Measures of pain, functional impairment and use of healthcare resources were not different between the study groups at 7 days or at 3 months after the ED visit, reported the investigators. One week later, almost two-thirds of the patients demonstrated clinically significant improvement in LBP and function regardless of treatment group.
On the other hand, 40% of the cohort reported pain that was moderate or severe and half reported functional impairment 1 week after the ED visit. In addition, 60% of the study participants said they were still using medication after 1 week.
Three months after the initial ED visit, opioid use for LBP was uncommon regardless of which group patients were in, and fewer than 3% of patients in the opioid group reported taking medication in the previous 72 hours, said the investigators.
LBP is responsible for more than 2.7 million visits to U.S. EDs annually, pointed out Friedman and colleagues. In most cases, patients are treated with nonsteroidal anti-inflammatory drugs, acetaminophen, opioids, or skeletal muscle relaxants, often in combination, they said.
"Pain outcomes for these patients are generally poor," wrote the authors. One week after an ED visit, 70% of patients reported persistent back pain-related functional impairment and 69% reported continued use of analgesics, they noted. After 3 months, some 48% reported functional impairment and 46% reported persistent analgesic use. This included 19% who still required opioids.
"Our data leave clinicians and patients in a difficult position," Friedman told MedPage Today. "Many patients have already taken NSAIDs for LBP before they arrive in the ED. Some patients may have taken insufficient doses at incorrect intervals and could be instructed to optimize their NSAID regimen. But for those patients who have already optimized their NSAID regimen, there are no additional evidence-based medical therapies available."
Remaining active leads to a better outcomes than bed rest, said the investigators, although they acknowledged that complementary therapies such as acupuncture, yoga, and massage have been inadequately studied in an acute LBP population.
In the study (April 2012-December 2014), a total of 323 patients who presented to the Montefiore Medical Center in New York City with nontraumatic, nonradicular LBP of 2 weeks' duration or less were enrolled. All had a score of greater than 5 on the Roland-Morris Disability Questionnaire (RMDQ). (Zero indicates no functional impairment and 24 indicates maximum impairment.)
Patients were randomized 1:1:1 to one of three groups for 10-day courses of naproxen + placebo, naproxen + cyclobenzaprine, or naproxen + oxycodone/acetaminophen.
All participants were given 20 tablets of naproxen, 500 mg, to be taken twice a day. They were randomized to receive either 60 tablets of placebo, 5 mg cyclobenzaprine, or 5 mg oxycodone/ 325 mg acetaminophen.
Participants were instructed to take one or two of these tablets every 8 hours, as needed. Prior to discharge, they received a standardized 10-minute educational session on LBP.
The primary outcome was improvement in RMDQ between ED discharge and 1 week later.
Demographic characteristics were comparable among the three groups, said the investigators. At baseline, median RMDQ score in:

• 20 in the placebo group 0 (interquartile range [IQR] 17-21);
• 19 in the cyclobenzaprine group (IQR 17-21); and
• 20 in the oxycodone/acetaminophen group (IQR 17-22).

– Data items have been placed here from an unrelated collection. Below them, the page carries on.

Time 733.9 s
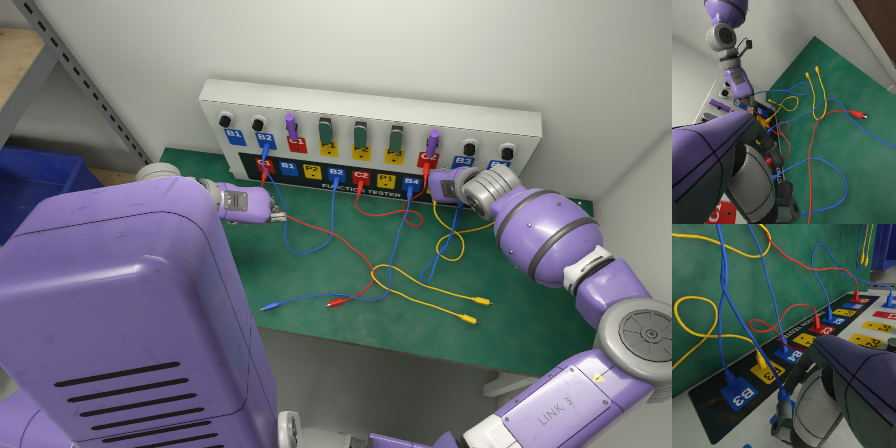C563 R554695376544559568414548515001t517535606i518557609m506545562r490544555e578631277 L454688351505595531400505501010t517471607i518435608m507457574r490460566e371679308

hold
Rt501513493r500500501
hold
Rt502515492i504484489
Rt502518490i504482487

These scores were cut approximately in half in all three groups at the end of treatment. Specific between-group differences in score change at follow-up (using a stringent 98.3% confidence interval) were:

• 0.3 for cyclobenzaprine versus placebo (98.3% CI −2.6 to 3.2; P=0.77);
• 1.3 for oxycodone/acetaminophen versus placebo (98.3% CI −1.5 to 4.1; P=0.28); and
• 0.9 for oxycodone/acetaminophen versus cyclobenzaprine (98.3% CI −2.1 to 3.9; P=0.45).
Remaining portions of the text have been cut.